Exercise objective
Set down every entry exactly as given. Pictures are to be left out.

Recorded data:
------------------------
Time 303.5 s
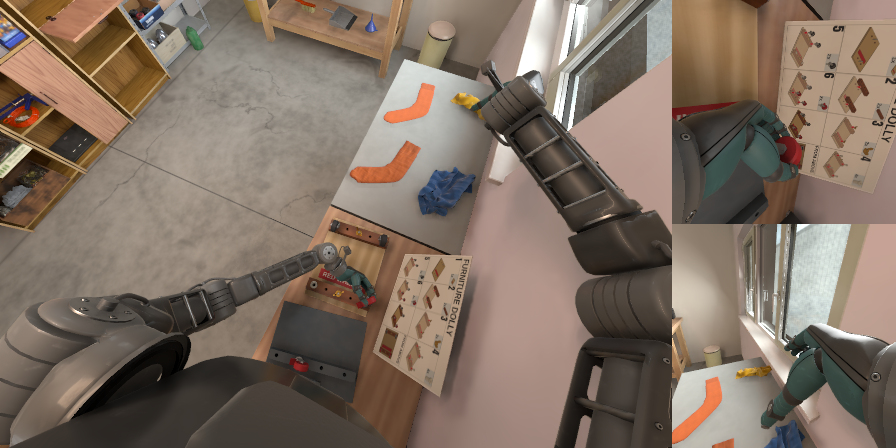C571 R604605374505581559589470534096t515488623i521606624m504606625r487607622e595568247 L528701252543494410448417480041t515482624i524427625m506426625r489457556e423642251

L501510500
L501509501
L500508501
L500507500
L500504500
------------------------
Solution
Time 303.5 s
C571 R604605374505581559589470534096t515488623i521606624m504606625r487607622e595568247 L528701252543494410448417480041t515482624i524427625m506426625r489457556e423642251

L501510500
L501509501
L500508501
L500507500
L500504500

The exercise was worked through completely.